D. The responsibility of the LCSB is not limited to initial evaluation of the certifying boards in medical specialties. Proposed changes in policy that differ substantially from those policies and procedures that prevailed at the time of approval should be reported to the Secretary of the LCSB for transmittal to the LCSB for action as required.
E. The LCSB shall submit a report and recommendations to the ABMS and the AMA/CME for consideration by their members within one year after receipt of the application.
F. The ABMS and the AMA/CME shall independently act on the application after receiving a recommendation for approval from the LCSB. An affirmative vote of two-thirds of the members of each of the ABMS and the AMA/CME, present and voting provided a quorum is present, is required to approve the new board. Each parent of the LCSB shall report its action to the Secretary of the LCSB. If one of the parents disapproves, it must transmit the reasons for disapproval to the LCSB.
G. If possible, within twelve months of receipt of the application as defined in Section V.C., the LCSB shall inform the petitioning group of its decision.

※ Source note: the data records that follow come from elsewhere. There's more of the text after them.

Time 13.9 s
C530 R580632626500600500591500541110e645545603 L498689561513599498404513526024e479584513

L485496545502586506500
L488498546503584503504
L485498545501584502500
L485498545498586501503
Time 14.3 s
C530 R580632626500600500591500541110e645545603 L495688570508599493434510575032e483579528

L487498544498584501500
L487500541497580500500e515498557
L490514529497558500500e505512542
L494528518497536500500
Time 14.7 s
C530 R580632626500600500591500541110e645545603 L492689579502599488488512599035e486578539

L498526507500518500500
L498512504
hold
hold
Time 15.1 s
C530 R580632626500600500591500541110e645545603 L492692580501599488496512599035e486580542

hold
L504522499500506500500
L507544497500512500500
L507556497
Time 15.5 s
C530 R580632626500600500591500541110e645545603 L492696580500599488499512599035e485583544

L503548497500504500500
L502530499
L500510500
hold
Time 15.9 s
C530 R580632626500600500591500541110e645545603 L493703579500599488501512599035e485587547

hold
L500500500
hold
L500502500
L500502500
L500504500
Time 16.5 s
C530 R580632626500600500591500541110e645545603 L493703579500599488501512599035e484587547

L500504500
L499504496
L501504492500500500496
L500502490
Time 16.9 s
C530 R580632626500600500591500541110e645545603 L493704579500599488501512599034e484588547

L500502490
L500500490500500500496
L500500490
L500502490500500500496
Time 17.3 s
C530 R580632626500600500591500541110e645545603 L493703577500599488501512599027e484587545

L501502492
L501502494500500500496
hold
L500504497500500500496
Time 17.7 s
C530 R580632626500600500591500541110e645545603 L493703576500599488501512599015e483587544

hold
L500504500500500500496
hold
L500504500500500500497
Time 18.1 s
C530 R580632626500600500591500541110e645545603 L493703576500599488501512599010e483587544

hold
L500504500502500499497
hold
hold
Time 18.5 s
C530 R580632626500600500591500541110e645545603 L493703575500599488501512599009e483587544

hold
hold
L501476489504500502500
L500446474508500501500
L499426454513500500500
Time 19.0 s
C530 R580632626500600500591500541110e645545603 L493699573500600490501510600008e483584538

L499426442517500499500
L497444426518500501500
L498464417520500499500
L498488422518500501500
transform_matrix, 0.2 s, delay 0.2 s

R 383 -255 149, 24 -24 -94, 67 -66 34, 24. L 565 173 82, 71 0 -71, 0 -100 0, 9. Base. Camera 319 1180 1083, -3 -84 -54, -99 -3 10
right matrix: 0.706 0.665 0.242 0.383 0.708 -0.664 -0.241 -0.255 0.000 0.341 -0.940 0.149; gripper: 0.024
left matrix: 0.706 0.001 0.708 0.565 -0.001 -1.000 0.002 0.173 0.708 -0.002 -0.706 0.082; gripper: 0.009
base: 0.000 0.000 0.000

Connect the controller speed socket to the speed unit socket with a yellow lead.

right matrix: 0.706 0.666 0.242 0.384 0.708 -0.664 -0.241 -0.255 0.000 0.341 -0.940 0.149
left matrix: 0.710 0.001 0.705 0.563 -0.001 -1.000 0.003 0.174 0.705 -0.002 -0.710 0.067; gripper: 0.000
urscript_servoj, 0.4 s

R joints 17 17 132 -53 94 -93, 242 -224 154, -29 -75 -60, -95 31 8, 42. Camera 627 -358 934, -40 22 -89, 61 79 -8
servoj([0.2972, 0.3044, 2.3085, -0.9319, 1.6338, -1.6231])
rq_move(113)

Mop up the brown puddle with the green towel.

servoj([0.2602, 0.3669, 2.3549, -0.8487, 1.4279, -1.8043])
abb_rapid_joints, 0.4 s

H. The petitioner may file a formal appeal in the event of a negative decision by the LCSB. The petitioner must file a written appeal within six months of notification of a negative decision by the LCSB to the Secretary of the LCSB who will transmit that information to the ABMS and the AMA/CME. The appeal will be heard by a five-person panel consisting of two members of the ABMS Executive Committee who are not members of the LCSB (appointed by the ABMS Executive Committee) and two members of the AMA/ CME who are not members of the LCSB (appointed by the AMA/CME). These four individuals will choose a ‘public member" who may not be a member of the ABMS or the AMA/CME. The appeals panel will review the appeal of the petitioner, include an opportunity for the petitioner to be heard in person, and transmit its recommendations to the LCSB. After considering the recommendations of the appeals panel, the LCSB will take final action on the appeal and will notify both the petitioners and the parents of the LCSB.
I. Following approval by the LCSB, the ABMS, and the AMA/CME, the board shall not issue new certificates to individuals who received certification prior to approval without requiring that each meet the same requirements as candidates applying for board certification after approval.
Section VI. Meetings of the LCSB
The LCSB shall meet at least annually at the call of the Chairman. On petition of five members of the LCSB, the Chairman shall call a special meeting. The Chairman may also call a special meeting to conduct any business which comes to the attention of the Secretary of the LCSB.
Section VII. Amendments or Revisions of the Essentials for Approval of Examining Boards in Medical Specialties
Amendments or revisions of the Essentials must be approved by the ABMS, the AMA Council on Medical Education and the AMA House of Delegates. Those amendments or revisions that have been approved by two-thirds of the LCSB shall be transmitted by the Secretary to these parent groups for consideration and vote. Changes in the Essentials shall take effect on approval of the ABMS, the AMA Council on Medical Education and the AMA House of Delegates.